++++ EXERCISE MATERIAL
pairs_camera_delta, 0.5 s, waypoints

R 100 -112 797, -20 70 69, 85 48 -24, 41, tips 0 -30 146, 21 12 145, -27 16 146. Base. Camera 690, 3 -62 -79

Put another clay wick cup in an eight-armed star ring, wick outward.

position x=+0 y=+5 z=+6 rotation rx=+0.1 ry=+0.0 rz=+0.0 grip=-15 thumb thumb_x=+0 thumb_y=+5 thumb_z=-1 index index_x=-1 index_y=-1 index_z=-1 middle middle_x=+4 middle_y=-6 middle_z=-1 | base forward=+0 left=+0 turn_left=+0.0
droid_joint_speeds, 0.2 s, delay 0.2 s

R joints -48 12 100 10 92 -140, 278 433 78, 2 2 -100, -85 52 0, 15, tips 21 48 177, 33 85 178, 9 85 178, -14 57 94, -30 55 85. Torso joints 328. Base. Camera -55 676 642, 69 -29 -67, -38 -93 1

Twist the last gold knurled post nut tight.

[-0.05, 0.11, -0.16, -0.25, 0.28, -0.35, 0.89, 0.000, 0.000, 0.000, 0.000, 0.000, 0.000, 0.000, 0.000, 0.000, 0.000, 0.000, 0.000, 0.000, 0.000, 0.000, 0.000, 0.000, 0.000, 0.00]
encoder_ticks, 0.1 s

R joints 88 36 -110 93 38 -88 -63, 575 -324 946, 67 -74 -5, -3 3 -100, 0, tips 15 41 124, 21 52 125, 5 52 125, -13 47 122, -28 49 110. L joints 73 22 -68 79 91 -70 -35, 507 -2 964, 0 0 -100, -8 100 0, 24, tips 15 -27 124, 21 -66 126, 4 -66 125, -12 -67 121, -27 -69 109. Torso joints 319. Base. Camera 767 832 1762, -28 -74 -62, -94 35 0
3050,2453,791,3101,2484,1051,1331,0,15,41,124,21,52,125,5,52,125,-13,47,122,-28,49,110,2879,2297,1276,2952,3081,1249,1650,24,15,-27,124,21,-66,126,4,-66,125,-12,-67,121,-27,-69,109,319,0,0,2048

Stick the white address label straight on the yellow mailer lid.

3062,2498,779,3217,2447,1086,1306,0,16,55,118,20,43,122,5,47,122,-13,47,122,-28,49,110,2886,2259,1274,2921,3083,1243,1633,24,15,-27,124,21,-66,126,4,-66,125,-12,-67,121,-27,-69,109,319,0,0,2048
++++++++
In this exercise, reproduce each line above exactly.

pairs_camera_delta, 0.5 s, waypoints

R 100 -112 797, -20 70 69, 85 48 -24, 41, tips 0 -30 146, 21 12 145, -27 16 146. Base. Camera 690, 3 -62 -79

Put another clay wick cup in an eight-armed star ring, wick outward.

position x=+0 y=+5 z=+6 rotation rx=+0.1 ry=+0.0 rz=+0.0 grip=-15 thumb thumb_x=+0 thumb_y=+5 thumb_z=-1 index index_x=-1 index_y=-1 index_z=-1 middle middle_x=+4 middle_y=-6 middle_z=-1 | base forward=+0 left=+0 turn_left=+0.0
droid_joint_speeds, 0.2 s, delay 0.2 s

R joints -48 12 100 10 92 -140, 278 433 78, 2 2 -100, -85 52 0, 15, tips 21 48 177, 33 85 178, 9 85 178, -14 57 94, -30 55 85. Torso joints 328. Base. Camera -55 676 642, 69 -29 -67, -38 -93 1

Twist the last gold knurled post nut tight.

[-0.05, 0.11, -0.16, -0.25, 0.28, -0.35, 0.89, 0.000, 0.000, 0.000, 0.000, 0.000, 0.000, 0.000, 0.000, 0.000, 0.000, 0.000, 0.000, 0.000, 0.000, 0.000, 0.000, 0.000, 0.000, 0.00]
encoder_ticks, 0.1 s

R joints 88 36 -110 93 38 -88 -63, 575 -324 946, 67 -74 -5, -3 3 -100, 0, tips 15 41 124, 21 52 125, 5 52 125, -13 47 122, -28 49 110. L joints 73 22 -68 79 91 -70 -35, 507 -2 964, 0 0 -100, -8 100 0, 24, tips 15 -27 124, 21 -66 126, 4 -66 125, -12 -67 121, -27 -69 109. Torso joints 319. Base. Camera 767 832 1762, -28 -74 -62, -94 35 0
3050,2453,791,3101,2484,1051,1331,0,15,41,124,21,52,125,5,52,125,-13,47,122,-28,49,110,2879,2297,1276,2952,3081,1249,1650,24,15,-27,124,21,-66,126,4,-66,125,-12,-67,121,-27,-69,109,319,0,0,2048

Stick the white address label straight on the yellow mailer lid.

3062,2498,779,3217,2447,1086,1306,0,16,55,118,20,43,122,5,47,122,-13,47,122,-28,49,110,2886,2259,1274,2921,3083,1243,1633,24,15,-27,124,21,-66,126,4,-66,125,-12,-67,121,-27,-69,109,319,0,0,2048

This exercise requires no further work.